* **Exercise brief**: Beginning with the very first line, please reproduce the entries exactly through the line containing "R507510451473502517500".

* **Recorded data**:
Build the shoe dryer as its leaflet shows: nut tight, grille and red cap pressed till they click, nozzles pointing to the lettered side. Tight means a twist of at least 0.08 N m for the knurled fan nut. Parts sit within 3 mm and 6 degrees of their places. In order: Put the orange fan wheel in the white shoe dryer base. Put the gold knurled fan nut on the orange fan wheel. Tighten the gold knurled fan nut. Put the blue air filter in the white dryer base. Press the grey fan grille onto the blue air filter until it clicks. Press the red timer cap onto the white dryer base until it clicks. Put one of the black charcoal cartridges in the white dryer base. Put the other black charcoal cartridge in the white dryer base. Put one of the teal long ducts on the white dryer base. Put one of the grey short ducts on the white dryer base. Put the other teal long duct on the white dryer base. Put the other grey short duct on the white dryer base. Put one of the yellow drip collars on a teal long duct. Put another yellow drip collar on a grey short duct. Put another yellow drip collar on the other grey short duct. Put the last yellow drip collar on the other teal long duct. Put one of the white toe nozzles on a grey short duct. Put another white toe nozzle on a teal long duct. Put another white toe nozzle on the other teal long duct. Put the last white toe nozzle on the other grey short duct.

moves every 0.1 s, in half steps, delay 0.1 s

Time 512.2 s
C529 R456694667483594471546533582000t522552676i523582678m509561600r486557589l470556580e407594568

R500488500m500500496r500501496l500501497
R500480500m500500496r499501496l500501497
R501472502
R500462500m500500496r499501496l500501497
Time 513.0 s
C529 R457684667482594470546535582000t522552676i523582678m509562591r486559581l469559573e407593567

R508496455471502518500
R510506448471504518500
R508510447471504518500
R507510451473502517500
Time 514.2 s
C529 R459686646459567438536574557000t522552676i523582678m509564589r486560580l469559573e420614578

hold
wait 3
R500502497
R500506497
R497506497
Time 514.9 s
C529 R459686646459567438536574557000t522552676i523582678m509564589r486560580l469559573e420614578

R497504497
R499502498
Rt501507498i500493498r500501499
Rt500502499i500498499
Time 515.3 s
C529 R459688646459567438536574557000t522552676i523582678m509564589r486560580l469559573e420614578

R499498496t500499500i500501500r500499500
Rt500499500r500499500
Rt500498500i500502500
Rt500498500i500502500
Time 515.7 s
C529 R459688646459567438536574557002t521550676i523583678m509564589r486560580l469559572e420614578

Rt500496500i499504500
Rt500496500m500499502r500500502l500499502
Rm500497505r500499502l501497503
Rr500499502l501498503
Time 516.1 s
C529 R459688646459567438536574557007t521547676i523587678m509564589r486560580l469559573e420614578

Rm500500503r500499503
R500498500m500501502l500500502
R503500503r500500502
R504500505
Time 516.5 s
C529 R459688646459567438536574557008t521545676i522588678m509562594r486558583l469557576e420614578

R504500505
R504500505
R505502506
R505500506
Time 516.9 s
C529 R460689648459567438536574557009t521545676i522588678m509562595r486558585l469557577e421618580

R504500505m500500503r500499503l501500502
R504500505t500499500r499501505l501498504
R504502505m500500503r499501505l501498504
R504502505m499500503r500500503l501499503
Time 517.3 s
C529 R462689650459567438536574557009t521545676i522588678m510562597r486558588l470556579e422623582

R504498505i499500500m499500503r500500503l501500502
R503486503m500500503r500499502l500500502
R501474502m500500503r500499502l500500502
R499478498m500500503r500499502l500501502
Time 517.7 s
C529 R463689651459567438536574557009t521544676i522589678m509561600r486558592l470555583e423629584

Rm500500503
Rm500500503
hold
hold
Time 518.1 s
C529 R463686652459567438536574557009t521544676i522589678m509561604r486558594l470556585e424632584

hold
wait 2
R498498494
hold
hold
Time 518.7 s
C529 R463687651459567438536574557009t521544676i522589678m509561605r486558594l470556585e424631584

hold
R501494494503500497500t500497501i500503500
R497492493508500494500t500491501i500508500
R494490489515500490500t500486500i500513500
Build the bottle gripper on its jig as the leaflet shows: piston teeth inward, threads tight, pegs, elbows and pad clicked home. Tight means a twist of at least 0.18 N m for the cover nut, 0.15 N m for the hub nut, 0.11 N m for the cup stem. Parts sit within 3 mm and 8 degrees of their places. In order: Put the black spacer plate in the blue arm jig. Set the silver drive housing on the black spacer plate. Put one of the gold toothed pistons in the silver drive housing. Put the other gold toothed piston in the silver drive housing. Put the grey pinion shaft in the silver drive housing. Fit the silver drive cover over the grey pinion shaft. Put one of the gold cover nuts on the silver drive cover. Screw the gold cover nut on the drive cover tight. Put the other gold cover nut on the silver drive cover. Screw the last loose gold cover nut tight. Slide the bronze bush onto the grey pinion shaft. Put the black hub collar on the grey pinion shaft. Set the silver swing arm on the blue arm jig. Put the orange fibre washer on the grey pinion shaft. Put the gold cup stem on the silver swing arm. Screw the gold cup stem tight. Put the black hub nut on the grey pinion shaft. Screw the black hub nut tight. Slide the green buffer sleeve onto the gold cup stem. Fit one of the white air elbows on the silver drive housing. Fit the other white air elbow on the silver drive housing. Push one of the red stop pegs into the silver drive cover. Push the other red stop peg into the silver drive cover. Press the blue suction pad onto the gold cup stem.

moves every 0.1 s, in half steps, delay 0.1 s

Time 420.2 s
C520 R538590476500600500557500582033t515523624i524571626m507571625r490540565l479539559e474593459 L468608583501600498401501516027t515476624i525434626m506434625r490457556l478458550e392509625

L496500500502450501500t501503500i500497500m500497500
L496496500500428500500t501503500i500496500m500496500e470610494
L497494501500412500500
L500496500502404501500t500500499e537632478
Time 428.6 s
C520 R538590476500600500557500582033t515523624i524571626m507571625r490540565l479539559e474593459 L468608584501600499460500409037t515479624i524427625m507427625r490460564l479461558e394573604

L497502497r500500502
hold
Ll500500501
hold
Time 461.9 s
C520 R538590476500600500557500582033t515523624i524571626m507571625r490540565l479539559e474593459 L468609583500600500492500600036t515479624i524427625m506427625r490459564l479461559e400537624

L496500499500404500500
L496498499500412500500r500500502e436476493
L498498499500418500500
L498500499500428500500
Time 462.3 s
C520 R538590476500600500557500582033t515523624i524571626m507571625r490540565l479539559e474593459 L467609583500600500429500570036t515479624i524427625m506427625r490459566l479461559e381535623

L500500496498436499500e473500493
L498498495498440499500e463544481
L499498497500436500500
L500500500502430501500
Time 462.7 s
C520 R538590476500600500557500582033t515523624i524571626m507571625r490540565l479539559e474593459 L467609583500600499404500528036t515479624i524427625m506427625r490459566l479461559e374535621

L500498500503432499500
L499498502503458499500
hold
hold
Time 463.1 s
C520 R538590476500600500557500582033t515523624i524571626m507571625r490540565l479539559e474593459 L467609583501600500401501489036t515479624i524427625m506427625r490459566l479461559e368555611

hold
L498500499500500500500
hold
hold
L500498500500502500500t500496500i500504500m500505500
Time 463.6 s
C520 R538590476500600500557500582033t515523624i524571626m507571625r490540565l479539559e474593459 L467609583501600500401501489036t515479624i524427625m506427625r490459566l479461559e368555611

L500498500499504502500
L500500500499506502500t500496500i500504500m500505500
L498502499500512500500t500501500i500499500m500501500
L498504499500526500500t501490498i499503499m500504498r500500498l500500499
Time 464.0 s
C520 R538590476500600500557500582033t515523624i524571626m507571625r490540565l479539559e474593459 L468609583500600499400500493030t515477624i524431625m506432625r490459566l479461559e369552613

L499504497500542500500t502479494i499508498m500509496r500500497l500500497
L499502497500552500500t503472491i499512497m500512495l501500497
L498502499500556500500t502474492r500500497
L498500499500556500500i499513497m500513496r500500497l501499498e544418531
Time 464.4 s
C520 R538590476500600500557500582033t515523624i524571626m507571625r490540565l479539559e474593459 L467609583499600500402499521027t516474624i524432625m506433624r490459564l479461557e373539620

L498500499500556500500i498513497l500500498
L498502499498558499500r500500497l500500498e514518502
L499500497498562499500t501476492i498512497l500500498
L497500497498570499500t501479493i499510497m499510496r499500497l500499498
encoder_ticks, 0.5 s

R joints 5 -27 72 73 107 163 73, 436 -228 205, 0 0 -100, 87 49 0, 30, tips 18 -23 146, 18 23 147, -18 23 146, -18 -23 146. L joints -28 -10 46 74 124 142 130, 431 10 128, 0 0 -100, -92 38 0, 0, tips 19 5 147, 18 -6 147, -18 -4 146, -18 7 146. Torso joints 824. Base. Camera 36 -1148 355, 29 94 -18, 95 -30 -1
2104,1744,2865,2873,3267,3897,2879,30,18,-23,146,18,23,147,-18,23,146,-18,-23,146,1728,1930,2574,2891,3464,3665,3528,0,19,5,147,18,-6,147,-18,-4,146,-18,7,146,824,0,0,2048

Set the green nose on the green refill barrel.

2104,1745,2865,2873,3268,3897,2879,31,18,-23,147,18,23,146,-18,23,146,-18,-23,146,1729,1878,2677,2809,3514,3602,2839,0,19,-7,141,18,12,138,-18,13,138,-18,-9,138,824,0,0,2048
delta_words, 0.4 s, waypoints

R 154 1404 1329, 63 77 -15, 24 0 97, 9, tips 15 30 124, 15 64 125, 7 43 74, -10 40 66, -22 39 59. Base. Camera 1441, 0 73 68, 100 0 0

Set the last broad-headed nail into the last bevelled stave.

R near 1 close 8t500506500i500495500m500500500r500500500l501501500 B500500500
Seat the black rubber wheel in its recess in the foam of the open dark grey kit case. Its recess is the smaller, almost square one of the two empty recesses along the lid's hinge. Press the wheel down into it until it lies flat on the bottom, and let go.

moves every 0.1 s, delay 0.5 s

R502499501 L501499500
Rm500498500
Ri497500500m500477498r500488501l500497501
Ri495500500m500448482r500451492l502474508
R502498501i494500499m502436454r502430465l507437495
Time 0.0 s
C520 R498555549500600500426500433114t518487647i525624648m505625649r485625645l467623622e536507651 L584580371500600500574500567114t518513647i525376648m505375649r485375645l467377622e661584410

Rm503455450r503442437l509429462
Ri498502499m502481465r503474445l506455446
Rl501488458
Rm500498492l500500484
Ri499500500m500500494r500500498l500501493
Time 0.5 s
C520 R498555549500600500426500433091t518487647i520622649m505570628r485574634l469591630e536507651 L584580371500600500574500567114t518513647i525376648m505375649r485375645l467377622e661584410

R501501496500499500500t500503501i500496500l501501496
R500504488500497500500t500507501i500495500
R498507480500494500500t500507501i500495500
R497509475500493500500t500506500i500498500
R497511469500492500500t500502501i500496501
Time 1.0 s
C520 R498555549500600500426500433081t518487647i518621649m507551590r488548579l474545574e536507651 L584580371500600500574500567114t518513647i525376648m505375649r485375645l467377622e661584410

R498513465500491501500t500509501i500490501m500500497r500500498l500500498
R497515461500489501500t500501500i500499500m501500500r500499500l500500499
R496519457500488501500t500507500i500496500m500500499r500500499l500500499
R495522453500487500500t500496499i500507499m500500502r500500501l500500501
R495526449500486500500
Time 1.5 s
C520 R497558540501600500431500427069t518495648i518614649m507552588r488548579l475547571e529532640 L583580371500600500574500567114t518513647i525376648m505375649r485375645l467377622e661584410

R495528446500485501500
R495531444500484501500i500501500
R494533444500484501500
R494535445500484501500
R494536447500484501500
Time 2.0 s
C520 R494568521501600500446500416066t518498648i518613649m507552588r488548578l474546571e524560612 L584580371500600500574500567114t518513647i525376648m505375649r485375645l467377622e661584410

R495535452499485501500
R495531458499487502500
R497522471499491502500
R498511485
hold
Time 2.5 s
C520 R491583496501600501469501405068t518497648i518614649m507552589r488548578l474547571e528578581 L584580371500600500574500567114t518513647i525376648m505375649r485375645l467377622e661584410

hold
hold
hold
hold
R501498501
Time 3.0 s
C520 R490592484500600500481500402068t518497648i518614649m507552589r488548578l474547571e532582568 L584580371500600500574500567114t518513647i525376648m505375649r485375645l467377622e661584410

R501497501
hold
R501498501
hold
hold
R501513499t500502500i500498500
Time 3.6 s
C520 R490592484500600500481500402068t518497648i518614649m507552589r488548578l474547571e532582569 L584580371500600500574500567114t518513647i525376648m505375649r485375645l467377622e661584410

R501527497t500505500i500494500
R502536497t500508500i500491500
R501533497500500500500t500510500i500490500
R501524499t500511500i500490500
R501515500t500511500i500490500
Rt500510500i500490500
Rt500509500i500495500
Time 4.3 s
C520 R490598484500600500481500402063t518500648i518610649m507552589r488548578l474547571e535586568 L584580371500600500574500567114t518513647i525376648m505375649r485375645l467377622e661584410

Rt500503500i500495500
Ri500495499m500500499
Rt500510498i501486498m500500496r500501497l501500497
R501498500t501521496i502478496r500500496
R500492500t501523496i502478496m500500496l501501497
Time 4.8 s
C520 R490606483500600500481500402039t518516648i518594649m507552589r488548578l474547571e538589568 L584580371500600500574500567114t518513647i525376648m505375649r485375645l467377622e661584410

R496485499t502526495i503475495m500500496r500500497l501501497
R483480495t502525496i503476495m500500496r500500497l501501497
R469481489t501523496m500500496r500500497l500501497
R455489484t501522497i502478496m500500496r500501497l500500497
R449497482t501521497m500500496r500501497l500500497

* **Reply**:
Build the shoe dryer as its leaflet shows: nut tight, grille and red cap pressed till they click, nozzles pointing to the lettered side. Tight means a twist of at least 0.08 N m for the knurled fan nut. Parts sit within 3 mm and 6 degrees of their places. In order: Put the orange fan wheel in the white shoe dryer base. Put the gold knurled fan nut on the orange fan wheel. Tighten the gold knurled fan nut. Put the blue air filter in the white dryer base. Press the grey fan grille onto the blue air filter until it clicks. Press the red timer cap onto the white dryer base until it clicks. Put one of the black charcoal cartridges in the white dryer base. Put the other black charcoal cartridge in the white dryer base. Put one of the teal long ducts on the white dryer base. Put one of the grey short ducts on the white dryer base. Put the other teal long duct on the white dryer base. Put the other grey short duct on the white dryer base. Put one of the yellow drip collars on a teal long duct. Put another yellow drip collar on a grey short duct. Put another yellow drip collar on the other grey short duct. Put the last yellow drip collar on the other teal long duct. Put one of the white toe nozzles on a grey short duct. Put another white toe nozzle on a teal long duct. Put another white toe nozzle on the other teal long duct. Put the last white toe nozzle on the other grey short duct.

moves every 0.1 s, in half steps, delay 0.1 s

Time 512.2 s
C529 R456694667483594471546533582000t522552676i523582678m509561600r486557589l470556580e407594568

R500488500m500500496r500501496l500501497
R500480500m500500496r499501496l500501497
R501472502
R500462500m500500496r499501496l500501497
Time 513.0 s
C529 R457684667482594470546535582000t522552676i523582678m509562591r486559581l469559573e407593567

R508496455471502518500
R510506448471504518500
R508510447471504518500
R507510451473502517500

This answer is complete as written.